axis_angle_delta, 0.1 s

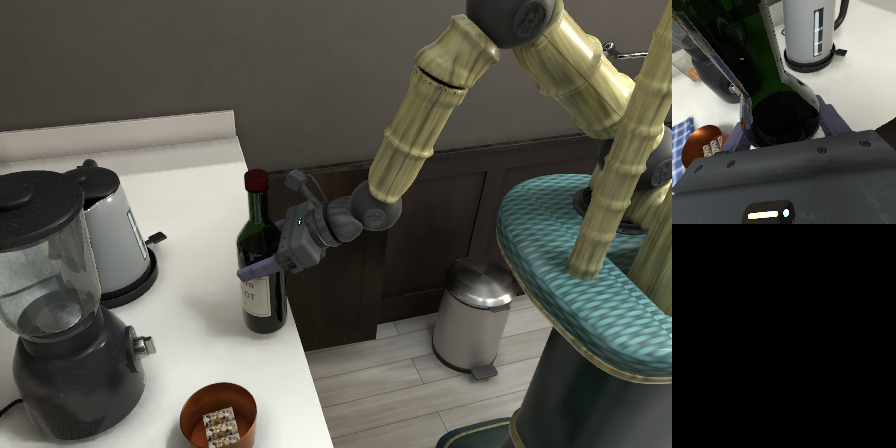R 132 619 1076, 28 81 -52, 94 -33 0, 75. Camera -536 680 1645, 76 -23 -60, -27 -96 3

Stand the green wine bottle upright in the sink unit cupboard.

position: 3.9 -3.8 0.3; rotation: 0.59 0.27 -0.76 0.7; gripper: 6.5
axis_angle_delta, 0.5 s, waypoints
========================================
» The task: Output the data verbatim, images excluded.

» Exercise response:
axis_angle_delta, 0.1 s

R 132 619 1076, 28 81 -52, 94 -33 0, 75. Camera -536 680 1645, 76 -23 -60, -27 -96 3

Stand the green wine bottle upright in the sink unit cupboard.

position: 3.9 -3.8 0.3; rotation: 0.59 0.27 -0.76 0.7; gripper: 6.5
axis_angle_delta, 0.5 s, waypoints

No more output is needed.